Pressed Flowers

By Laura Schiller

Based on: Bleak House

Copyright: Charles Dickens/BBC


Esther Summerson used to daydream about her mother as a child. In her dreams, her mother was a magnificent lady, who had been separated from her by someone else's cruelty or carelessness, but never by her own choice. In her dreams, they would embrace and cry for joy at finding each other again, and never let anything come between them.

How ironic that her dream came true … in all respects but one.


Her friendship with Ada, sincere as it is, has more than a touch of envy in it. Sometimes (especially when thinking of a certain handsome surgeon) she feels that she would do anything to be like Ada: lovely, golden-haired, accomplished. Cherished and beloved all her life, first by her parents, later by Richard. To look into the mirror and find her own pockmarked face transformed into the smooth, rosy glow of her friend's.

Ada satisfies a need in her which she can hardly acknowledge, even to herself: the need to draw as close to anything beautiful as she can, in the hope that it will reflect on her and make her, if not what she once was, at least tolerable to her own eyes.

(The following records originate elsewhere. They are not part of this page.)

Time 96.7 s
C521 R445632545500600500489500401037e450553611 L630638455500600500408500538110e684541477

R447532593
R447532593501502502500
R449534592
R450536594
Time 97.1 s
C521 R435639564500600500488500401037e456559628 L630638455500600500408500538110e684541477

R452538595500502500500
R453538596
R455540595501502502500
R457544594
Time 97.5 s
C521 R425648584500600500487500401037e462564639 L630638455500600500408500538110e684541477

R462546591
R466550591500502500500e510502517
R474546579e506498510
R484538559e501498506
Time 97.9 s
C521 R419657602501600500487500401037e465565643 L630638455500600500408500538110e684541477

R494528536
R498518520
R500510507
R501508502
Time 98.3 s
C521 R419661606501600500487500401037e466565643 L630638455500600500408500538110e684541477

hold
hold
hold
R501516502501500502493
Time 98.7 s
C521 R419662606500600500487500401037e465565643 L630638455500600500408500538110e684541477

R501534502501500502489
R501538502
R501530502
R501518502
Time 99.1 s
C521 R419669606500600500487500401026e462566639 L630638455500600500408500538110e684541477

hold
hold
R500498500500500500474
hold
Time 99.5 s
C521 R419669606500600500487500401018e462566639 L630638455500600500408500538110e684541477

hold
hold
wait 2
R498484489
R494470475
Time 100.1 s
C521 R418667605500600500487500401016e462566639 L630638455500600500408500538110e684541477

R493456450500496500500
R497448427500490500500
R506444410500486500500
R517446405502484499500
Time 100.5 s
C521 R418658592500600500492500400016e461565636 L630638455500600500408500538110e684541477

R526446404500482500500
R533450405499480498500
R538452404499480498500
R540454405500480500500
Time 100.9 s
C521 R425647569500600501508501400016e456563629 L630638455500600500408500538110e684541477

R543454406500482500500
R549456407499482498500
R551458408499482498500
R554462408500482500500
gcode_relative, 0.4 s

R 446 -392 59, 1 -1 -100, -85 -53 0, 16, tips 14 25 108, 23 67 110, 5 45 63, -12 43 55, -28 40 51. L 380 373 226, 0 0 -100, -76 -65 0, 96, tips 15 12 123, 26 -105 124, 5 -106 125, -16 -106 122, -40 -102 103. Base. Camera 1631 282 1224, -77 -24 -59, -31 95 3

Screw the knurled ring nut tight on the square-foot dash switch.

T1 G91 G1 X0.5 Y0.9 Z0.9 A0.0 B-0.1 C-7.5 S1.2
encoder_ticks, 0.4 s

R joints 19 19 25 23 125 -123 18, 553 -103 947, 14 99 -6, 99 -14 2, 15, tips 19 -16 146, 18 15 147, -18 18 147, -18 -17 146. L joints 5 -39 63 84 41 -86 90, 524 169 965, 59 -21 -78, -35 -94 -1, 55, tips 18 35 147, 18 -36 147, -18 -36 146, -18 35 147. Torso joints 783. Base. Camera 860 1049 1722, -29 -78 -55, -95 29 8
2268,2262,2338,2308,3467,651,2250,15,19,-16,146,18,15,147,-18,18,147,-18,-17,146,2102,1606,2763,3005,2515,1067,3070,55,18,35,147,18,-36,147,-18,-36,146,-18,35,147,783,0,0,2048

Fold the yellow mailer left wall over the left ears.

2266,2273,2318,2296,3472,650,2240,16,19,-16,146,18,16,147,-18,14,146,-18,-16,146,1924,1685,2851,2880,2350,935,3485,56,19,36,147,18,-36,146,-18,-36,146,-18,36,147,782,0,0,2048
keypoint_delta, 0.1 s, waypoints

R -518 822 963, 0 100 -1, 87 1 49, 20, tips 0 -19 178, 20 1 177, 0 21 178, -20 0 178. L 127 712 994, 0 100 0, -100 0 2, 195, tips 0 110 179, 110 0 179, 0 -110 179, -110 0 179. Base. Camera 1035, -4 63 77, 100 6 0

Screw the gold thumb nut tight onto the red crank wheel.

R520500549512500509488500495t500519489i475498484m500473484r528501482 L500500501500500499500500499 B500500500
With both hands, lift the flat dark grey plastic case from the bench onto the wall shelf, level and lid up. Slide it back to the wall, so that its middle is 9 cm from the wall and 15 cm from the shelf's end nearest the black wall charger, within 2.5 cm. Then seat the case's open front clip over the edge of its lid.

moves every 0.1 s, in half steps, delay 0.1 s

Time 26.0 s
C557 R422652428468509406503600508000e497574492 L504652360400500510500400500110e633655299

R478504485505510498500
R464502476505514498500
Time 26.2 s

Calling Ada "darling", teasing her about Richard, advising her like an elder sister, and generally being the best friend she can, is Esther's way of doing penance for such selfish emotions. And if Ada senses this in the intense, almost desperate affection of her chosen sister, she has enough of women's intuition not to speak of it.


What she despises most about Harold Skimpole is not their differences, but the things they have in common. She understands him perfectly when he calls himself a child; when he pretends to be too innocent to understand the greater world. It is a defense she has often used herself, to avoid being seen as cynical or ungrateful for her too-sharp observations. She can see that Skimpole preys on the generosity of Mr. Jarndyce instead of making himself useful somewhere else. In her darkest hours, she feels no better than a parasite herself.

It takes a firm self-reproach, a brisk rattle of her housekeeping keys and as much work as Mr. Jarndyce will let her do, to banish that nightmare. It takes even more than that to restrain herself from throwing Skimpole out on his ear.


She has loved Allan Woodcourt from the moment she first saw him with Miss Flite. His cheerful courtesy to that eccentric old lady, her absolute trust in him as a physician and a friend, showed her everything she needed to know.

She has been searching for him, without knowing it, all her life.

Mr. Jarndyce is a wise and warm-hearted man, but his idea of charity consists mainly of giving money to anyone who asks for it. As a result, he is besieged by the likes of Mrs. Jellyby, Mrs. Pardiggle and Mr. Skimpole, who quite possibly do more harm than good. Esther respects him with all her heart, but there is something missing in him, and meeting Mr. Woodcourt opened her eyes.

She loves him for getting his hands dirty, for making light of his poverty, for being as comfortable in Krook's Rag and Bottle Shop as around the Badgers' dining table; for making a frail madwoman feel like a princess and lending dignity to a crossing-sweeper's death. She loves him for not only saving lives (the shipwreck survivors; Caddy's baby), but bringing rest and healing wherever he goes.

This is who she wants to be – who she already is, if she could only see it. This is the reason why, common sense and even duty to the contrary, her heart beats a little faster every time she sees the flowers he gave her.


She holds on to every kind word ever said to her. She hoards them as Mr. Tulkinghorn does his clients' secrets, or Mr. Smallweed his money. After fourteen years of coldness and contempt from Miss Barbary, she is so hungry for affection, and so unworthy of it in her own eyes, that she hardly knows how to react to Mr. Jarndyce, Ada and the rest. Like a pile of chocolates to a starving man, their kindness makes her queasy, and she stumbles between modesty, pride and self-loathing like Miss Flite among her birds.

Only when she learns her own worth will she finally restore her balance.